AD: Average Distance. This is a measure of the average distance between points within a cluster in a clustering analysis. AD can be used to assess the homogeneity of clusters, with smaller values indicating more homogeneous clusters.

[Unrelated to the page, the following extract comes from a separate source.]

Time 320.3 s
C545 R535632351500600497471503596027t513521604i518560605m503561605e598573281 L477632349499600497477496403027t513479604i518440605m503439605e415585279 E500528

ADM: Average Distance to Medoid. This is a measure of the average distance between points and the medoid (i.e., the most representative point) of their cluster in a clustering analysis. ADM can be used as an alternative to AD for assessing cluster homogeneity.
FOM: Figure of Merit. This is a measure of the separation between clusters in a clustering analysis, calculated as the ratio of the between-cluster sum of squares to the total sum of squares. FOM can be used to assess the quality of cluster separation, with larger values indicating better separation.
PAM algorithm was assessed to be the most consistent one of methods the used for this data based on mentioned four measures. There is no consensus on the number of clusters, however, 7 and 12 seem the most attractive choices.